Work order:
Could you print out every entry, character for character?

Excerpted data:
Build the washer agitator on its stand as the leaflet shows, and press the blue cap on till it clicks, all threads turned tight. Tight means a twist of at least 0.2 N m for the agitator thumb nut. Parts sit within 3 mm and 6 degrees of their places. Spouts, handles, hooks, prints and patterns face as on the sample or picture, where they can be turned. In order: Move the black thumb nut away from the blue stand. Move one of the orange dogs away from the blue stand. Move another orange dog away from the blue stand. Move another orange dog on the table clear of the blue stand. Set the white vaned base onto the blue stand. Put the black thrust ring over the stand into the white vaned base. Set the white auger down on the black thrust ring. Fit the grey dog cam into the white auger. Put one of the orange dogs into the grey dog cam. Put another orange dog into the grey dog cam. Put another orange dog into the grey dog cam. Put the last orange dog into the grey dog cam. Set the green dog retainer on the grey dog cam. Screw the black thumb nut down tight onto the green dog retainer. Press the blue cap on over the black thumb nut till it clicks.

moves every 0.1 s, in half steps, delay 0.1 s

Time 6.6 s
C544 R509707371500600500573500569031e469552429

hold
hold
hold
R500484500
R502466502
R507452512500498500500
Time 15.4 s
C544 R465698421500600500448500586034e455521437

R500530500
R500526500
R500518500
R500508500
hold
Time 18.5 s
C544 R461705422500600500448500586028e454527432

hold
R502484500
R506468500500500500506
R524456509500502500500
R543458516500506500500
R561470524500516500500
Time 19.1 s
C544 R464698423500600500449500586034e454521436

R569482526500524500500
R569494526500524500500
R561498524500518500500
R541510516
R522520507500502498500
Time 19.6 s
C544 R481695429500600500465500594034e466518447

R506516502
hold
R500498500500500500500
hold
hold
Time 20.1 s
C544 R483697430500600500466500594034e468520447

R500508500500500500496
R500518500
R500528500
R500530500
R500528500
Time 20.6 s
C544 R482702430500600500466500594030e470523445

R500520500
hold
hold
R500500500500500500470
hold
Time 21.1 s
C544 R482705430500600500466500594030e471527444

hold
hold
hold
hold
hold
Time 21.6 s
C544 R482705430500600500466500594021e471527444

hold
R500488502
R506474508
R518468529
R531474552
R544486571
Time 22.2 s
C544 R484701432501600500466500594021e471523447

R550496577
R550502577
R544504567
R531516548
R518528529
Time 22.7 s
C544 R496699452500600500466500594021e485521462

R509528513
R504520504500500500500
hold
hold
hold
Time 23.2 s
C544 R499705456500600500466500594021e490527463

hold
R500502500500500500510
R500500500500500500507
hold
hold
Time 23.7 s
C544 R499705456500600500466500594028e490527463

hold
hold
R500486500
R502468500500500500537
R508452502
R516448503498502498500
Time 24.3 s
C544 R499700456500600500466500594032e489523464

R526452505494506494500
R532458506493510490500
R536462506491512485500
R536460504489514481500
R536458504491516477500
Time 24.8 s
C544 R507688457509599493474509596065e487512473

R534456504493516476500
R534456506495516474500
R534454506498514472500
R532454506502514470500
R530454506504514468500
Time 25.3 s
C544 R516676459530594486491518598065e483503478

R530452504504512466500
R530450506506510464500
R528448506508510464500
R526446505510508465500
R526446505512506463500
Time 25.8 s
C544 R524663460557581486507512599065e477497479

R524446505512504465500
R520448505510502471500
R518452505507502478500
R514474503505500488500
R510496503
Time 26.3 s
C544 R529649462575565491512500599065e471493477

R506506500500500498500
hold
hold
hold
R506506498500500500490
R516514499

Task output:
Build the washer agitator on its stand as the leaflet shows, and press the blue cap on till it clicks, all threads turned tight. Tight means a twist of at least 0.2 N m for the agitator thumb nut. Parts sit within 3 mm and 6 degrees of their places. Spouts, handles, hooks, prints and patterns face as on the sample or picture, where they can be turned. In order: Move the black thumb nut away from the blue stand. Move one of the orange dogs away from the blue stand. Move another orange dog away from the blue stand. Move another orange dog on the table clear of the blue stand. Set the white vaned base onto the blue stand. Put the black thrust ring over the stand into the white vaned base. Set the white auger down on the black thrust ring. Fit the grey dog cam into the white auger. Put one of the orange dogs into the grey dog cam. Put another orange dog into the grey dog cam. Put another orange dog into the grey dog cam. Put the last orange dog into the grey dog cam. Set the green dog retainer on the grey dog cam. Screw the black thumb nut down tight onto the green dog retainer. Press the blue cap on over the black thumb nut till it clicks.

moves every 0.1 s, in half steps, delay 0.1 s

Time 6.6 s
C544 R509707371500600500573500569031e469552429

hold
hold
hold
R500484500
R502466502
R507452512500498500500
Time 15.4 s
C544 R465698421500600500448500586034e455521437

R500530500
R500526500
R500518500
R500508500
hold
Time 18.5 s
C544 R461705422500600500448500586028e454527432

hold
R502484500
R506468500500500500506
R524456509500502500500
R543458516500506500500
R561470524500516500500
Time 19.1 s
C544 R464698423500600500449500586034e454521436

R569482526500524500500
R569494526500524500500
R561498524500518500500
R541510516
R522520507500502498500
Time 19.6 s
C544 R481695429500600500465500594034e466518447

R506516502
hold
R500498500500500500500
hold
hold
Time 20.1 s
C544 R483697430500600500466500594034e468520447

R500508500500500500496
R500518500
R500528500
R500530500
R500528500
Time 20.6 s
C544 R482702430500600500466500594030e470523445

R500520500
hold
hold
R500500500500500500470
hold
Time 21.1 s
C544 R482705430500600500466500594030e471527444

hold
hold
hold
hold
hold
Time 21.6 s
C544 R482705430500600500466500594021e471527444

hold
R500488502
R506474508
R518468529
R531474552
R544486571
Time 22.2 s
C544 R484701432501600500466500594021e471523447

R550496577
R550502577
R544504567
R531516548
R518528529
Time 22.7 s
C544 R496699452500600500466500594021e485521462

R509528513
R504520504500500500500
hold
hold
hold
Time 23.2 s
C544 R499705456500600500466500594021e490527463

hold
R500502500500500500510
R500500500500500500507
hold
hold
Time 23.7 s
C544 R499705456500600500466500594028e490527463

hold
hold
R500486500
R502468500500500500537
R508452502
R516448503498502498500
Time 24.3 s
C544 R499700456500600500466500594032e489523464

R526452505494506494500
R532458506493510490500
R536462506491512485500
R536460504489514481500
R536458504491516477500
Time 24.8 s
C544 R507688457509599493474509596065e487512473

R534456504493516476500
R534456506495516474500
R534454506498514472500
R532454506502514470500
R530454506504514468500
Time 25.3 s
C544 R516676459530594486491518598065e483503478

R530452504504512466500
R530450506506510464500
R528448506508510464500
R526446505510508465500
R526446505512506463500
Time 25.8 s
C544 R524663460557581486507512599065e477497479

R524446505512504465500
R520448505510502471500
R518452505507502478500
R514474503505500488500
R510496503
Time 26.3 s
C544 R529649462575565491512500599065e471493477

R506506500500500498500
hold
hold
hold
R506506498500500500490
R516514499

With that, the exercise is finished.